Di conseguenza, il contribuente ha facoltà di impugnare il Diniego del Direttore Regionale delle Entrate di disapplicazione delle norme antielusive ex art. 37bis del DPR n. 600/1973 trattandosi di provvedimento che anche se non espressamente menzionato nell'art. 19 del D. Lgs. n. 546/1992, con lo stesso l'Amministrazione finanziaria porta a conoscenza del contribuente – anche se con efficacia non vincolante – il proprio convincimento in ordine ad un rapporto tributario[2].

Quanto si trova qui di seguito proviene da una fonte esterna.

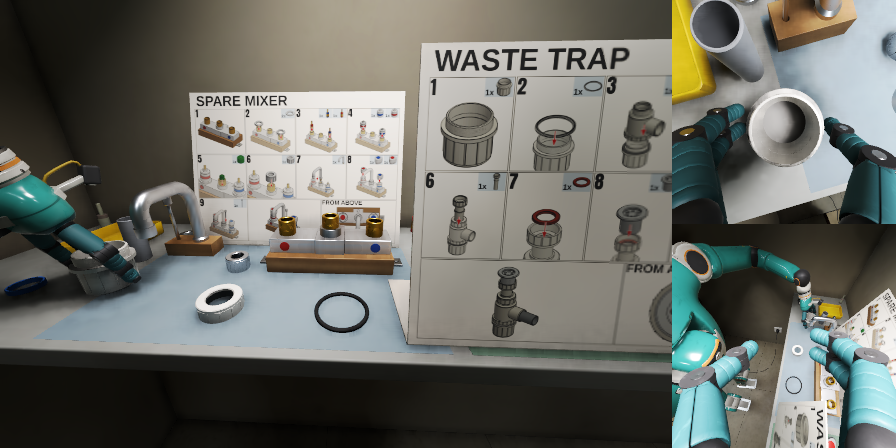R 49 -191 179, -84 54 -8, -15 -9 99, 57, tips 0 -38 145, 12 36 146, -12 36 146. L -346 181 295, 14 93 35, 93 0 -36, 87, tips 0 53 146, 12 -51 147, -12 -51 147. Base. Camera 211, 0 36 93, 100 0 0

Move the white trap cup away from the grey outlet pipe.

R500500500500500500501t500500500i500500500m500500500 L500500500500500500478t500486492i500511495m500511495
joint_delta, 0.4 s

In ordine alla possibilità di ritenere integrati nella specie gli estremi delle “oggettive situazioni” che avevano reso impossibile il conseguimento dei ricavi per la società, la Suprema Corte ha ribadito come la possibilità per il contribuente di presentare un'istanza di interpello per la disapplicazione delle disposizione antielusive (sia relativamente alla disciplina delle società non operative, sia alla disciplina delle società in perdita sistematica) postuli la presenza di situazioni oggettive che abbiano reso impossibile il raggiungimento del volume minimo di ricavi[3]. Tale prova contraria, del resto, è conforme al principio di proporzionalità richiamato dalla Corte di Giustizia dell'Unione Europea[4], secondo cui può ritenersi idonea all'attività di prevenzione delle pratiche abusive una normativa che si fondi sull'esame di elementi oggettivi e verificabili per stabilire se un'operazione consista in una costruzione di puro artificio ai soli fini fiscali, in cui il contribuente sia messo nelle condizioni di dimostrare eventuali ragioni commerciali che giustificano detta operazione.

Da tale considerazione la Suprema Corte ha già precisato che la prova contraria da parte del contribuente deve risolversi nell'offerta di elementi consistenti in situazioni oggettive di carattere straordinario, indipendenti dalla volontà del contribuente e che rendano impossibile conseguire il reddito presunto avuto riguardo alle effettive condizioni di mercato[5], facendo desumere l'erroneità del test di operatività.

Nel caso di specie, la CTR in maniera sintetica ha accertato la sussistenza di tali elementi, offrendo una motivazione che raggiunge il minimo costituzionale ex art. 111 Cost. ed è in linea con gli anzidetti principi.

La sentenza in esame è di particolare interesse in quanto ribadisce i confini delle oggettive situazioni che, in materia di società di comodo, consentono la disapplicazione della relativa disciplina, precisando altresì i principi alla base dell'individuazione degli atti tributari impugnabili. Degna di nota è anche la pronuncia della CTR secondo cui l'Amministrazione Finanziaria, in ossequio al principio di collaborazione e di buona fede fissato dall'art. 10 dello Statuto del contribuente, avrebbe dovuto nella specie informare il contribuente circa la necessità di ripresentare due separate istanze in luogo dell'istanza cumulativa di disapplicazione della disciplina delle società di comodo e delle società in perdita sistematica.

F.D.D.


[1]    Cass. n. 2634/2023; n. 11481/2022 e n. 2144/2020.

[2]    Cass. n. 1230/2020; n. 3775/2018 e n. 17010/2012.

[3]    Cass. n. 9852/2018.

[4]    CGUE Sentenza 13 marzo 2007, Causa C-254/04.

[5]    Cass. n. 36365/2021; n. 4019/2019 e n. 16204/2018.